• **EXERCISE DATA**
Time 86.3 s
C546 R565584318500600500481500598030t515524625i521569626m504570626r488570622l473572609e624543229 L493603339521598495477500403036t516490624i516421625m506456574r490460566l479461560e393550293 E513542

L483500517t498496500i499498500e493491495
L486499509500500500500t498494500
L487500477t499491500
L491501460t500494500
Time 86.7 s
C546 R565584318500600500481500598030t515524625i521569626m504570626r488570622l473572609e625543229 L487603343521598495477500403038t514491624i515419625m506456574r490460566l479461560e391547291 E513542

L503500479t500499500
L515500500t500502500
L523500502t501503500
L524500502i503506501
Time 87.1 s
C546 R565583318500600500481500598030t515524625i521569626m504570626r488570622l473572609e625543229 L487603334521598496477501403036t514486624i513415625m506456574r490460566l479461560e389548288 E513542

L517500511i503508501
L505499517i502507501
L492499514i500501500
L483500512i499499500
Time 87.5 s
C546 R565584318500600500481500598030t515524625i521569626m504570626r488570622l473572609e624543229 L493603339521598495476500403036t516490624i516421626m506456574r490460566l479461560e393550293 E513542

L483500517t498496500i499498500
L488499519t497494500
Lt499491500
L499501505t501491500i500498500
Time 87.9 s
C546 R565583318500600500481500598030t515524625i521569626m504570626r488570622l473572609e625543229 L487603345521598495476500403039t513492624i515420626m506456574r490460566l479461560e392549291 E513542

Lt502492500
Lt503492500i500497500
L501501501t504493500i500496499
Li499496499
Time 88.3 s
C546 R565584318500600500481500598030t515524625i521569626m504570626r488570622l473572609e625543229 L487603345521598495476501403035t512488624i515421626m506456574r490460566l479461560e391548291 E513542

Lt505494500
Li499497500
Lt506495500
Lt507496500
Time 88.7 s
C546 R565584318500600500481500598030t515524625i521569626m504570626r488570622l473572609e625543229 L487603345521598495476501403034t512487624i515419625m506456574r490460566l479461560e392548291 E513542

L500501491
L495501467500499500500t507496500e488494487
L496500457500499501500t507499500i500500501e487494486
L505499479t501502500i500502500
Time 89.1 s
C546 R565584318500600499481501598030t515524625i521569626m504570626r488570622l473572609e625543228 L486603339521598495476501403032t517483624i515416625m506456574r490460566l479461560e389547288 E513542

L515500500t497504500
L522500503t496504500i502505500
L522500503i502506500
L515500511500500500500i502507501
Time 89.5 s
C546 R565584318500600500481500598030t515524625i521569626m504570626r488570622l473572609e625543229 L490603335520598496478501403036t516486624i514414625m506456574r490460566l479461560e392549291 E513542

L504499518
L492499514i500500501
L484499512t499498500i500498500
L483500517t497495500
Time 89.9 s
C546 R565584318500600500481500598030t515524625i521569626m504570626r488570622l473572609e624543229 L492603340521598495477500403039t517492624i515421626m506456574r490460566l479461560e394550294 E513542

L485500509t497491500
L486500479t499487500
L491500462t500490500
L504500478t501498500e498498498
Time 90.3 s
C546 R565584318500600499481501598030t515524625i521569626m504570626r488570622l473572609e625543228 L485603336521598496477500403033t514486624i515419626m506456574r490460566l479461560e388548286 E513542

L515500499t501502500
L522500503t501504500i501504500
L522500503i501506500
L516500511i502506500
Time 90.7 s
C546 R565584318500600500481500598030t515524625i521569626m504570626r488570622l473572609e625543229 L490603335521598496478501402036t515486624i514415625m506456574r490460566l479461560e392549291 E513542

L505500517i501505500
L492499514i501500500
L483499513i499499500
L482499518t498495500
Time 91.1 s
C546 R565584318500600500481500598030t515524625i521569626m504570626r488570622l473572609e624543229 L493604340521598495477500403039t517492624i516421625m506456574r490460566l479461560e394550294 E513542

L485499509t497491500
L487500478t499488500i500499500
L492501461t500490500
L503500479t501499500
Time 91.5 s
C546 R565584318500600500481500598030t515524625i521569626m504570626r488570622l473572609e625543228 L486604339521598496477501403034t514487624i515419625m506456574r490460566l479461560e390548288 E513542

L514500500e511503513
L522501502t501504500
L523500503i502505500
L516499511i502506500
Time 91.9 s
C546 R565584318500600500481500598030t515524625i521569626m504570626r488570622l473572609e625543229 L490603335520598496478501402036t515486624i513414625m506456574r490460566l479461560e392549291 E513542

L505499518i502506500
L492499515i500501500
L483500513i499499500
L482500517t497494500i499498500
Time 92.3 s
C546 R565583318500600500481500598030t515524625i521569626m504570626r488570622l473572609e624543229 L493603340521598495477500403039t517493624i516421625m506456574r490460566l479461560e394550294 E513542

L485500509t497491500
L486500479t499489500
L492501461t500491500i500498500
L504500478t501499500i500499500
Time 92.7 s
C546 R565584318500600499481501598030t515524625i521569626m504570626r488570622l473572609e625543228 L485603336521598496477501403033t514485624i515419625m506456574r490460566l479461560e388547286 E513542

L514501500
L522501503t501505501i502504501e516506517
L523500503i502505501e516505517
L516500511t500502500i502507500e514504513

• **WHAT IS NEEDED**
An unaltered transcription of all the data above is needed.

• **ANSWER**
Time 86.3 s
C546 R565584318500600500481500598030t515524625i521569626m504570626r488570622l473572609e624543229 L493603339521598495477500403036t516490624i516421625m506456574r490460566l479461560e393550293 E513542

L483500517t498496500i499498500e493491495
L486499509500500500500t498494500
L487500477t499491500
L491501460t500494500
Time 86.7 s
C546 R565584318500600500481500598030t515524625i521569626m504570626r488570622l473572609e625543229 L487603343521598495477500403038t514491624i515419625m506456574r490460566l479461560e391547291 E513542

L503500479t500499500
L515500500t500502500
L523500502t501503500
L524500502i503506501
Time 87.1 s
C546 R565583318500600500481500598030t515524625i521569626m504570626r488570622l473572609e625543229 L487603334521598496477501403036t514486624i513415625m506456574r490460566l479461560e389548288 E513542

L517500511i503508501
L505499517i502507501
L492499514i500501500
L483500512i499499500
Time 87.5 s
C546 R565584318500600500481500598030t515524625i521569626m504570626r488570622l473572609e624543229 L493603339521598495476500403036t516490624i516421626m506456574r490460566l479461560e393550293 E513542

L483500517t498496500i499498500
L488499519t497494500
Lt499491500
L499501505t501491500i500498500
Time 87.9 s
C546 R565583318500600500481500598030t515524625i521569626m504570626r488570622l473572609e625543229 L487603345521598495476500403039t513492624i515420626m506456574r490460566l479461560e392549291 E513542

Lt502492500
Lt503492500i500497500
L501501501t504493500i500496499
Li499496499
Time 88.3 s
C546 R565584318500600500481500598030t515524625i521569626m504570626r488570622l473572609e625543229 L487603345521598495476501403035t512488624i515421626m506456574r490460566l479461560e391548291 E513542

Lt505494500
Li499497500
Lt506495500
Lt507496500
Time 88.7 s
C546 R565584318500600500481500598030t515524625i521569626m504570626r488570622l473572609e625543229 L487603345521598495476501403034t512487624i515419625m506456574r490460566l479461560e392548291 E513542

L500501491
L495501467500499500500t507496500e488494487
L496500457500499501500t507499500i500500501e487494486
L505499479t501502500i500502500
Time 89.1 s
C546 R565584318500600499481501598030t515524625i521569626m504570626r488570622l473572609e625543228 L486603339521598495476501403032t517483624i515416625m506456574r490460566l479461560e389547288 E513542

L515500500t497504500
L522500503t496504500i502505500
L522500503i502506500
L515500511500500500500i502507501
Time 89.5 s
C546 R565584318500600500481500598030t515524625i521569626m504570626r488570622l473572609e625543229 L490603335520598496478501403036t516486624i514414625m506456574r490460566l479461560e392549291 E513542

L504499518
L492499514i500500501
L484499512t499498500i500498500
L483500517t497495500
Time 89.9 s
C546 R565584318500600500481500598030t515524625i521569626m504570626r488570622l473572609e624543229 L492603340521598495477500403039t517492624i515421626m506456574r490460566l479461560e394550294 E513542

L485500509t497491500
L486500479t499487500
L491500462t500490500
L504500478t501498500e498498498
Time 90.3 s
C546 R565584318500600499481501598030t515524625i521569626m504570626r488570622l473572609e625543228 L485603336521598496477500403033t514486624i515419626m506456574r490460566l479461560e388548286 E513542

L515500499t501502500
L522500503t501504500i501504500
L522500503i501506500
L516500511i502506500
Time 90.7 s
C546 R565584318500600500481500598030t515524625i521569626m504570626r488570622l473572609e625543229 L490603335521598496478501402036t515486624i514415625m506456574r490460566l479461560e392549291 E513542

L505500517i501505500
L492499514i501500500
L483499513i499499500
L482499518t498495500
Time 91.1 s
C546 R565584318500600500481500598030t515524625i521569626m504570626r488570622l473572609e624543229 L493604340521598495477500403039t517492624i516421625m506456574r490460566l479461560e394550294 E513542

L485499509t497491500
L487500478t499488500i500499500
L492501461t500490500
L503500479t501499500
Time 91.5 s
C546 R565584318500600500481500598030t515524625i521569626m504570626r488570622l473572609e625543228 L486604339521598496477501403034t514487624i515419625m506456574r490460566l479461560e390548288 E513542

L514500500e511503513
L522501502t501504500
L523500503i502505500
L516499511i502506500
Time 91.9 s
C546 R565584318500600500481500598030t515524625i521569626m504570626r488570622l473572609e625543229 L490603335520598496478501402036t515486624i513414625m506456574r490460566l479461560e392549291 E513542

L505499518i502506500
L492499515i500501500
L483500513i499499500
L482500517t497494500i499498500
Time 92.3 s
C546 R565583318500600500481500598030t515524625i521569626m504570626r488570622l473572609e624543229 L493603340521598495477500403039t517493624i516421625m506456574r490460566l479461560e394550294 E513542

L485500509t497491500
L486500479t499489500
L492501461t500491500i500498500
L504500478t501499500i500499500
Time 92.7 s
C546 R565584318500600499481501598030t515524625i521569626m504570626r488570622l473572609e625543228 L485603336521598496477501403033t514485624i515419625m506456574r490460566l479461560e388547286 E513542

L514501500
L522501503t501505501i502504501e516506517
L523500503i502505501e516505517
L516500511t500502500i502507500e514504513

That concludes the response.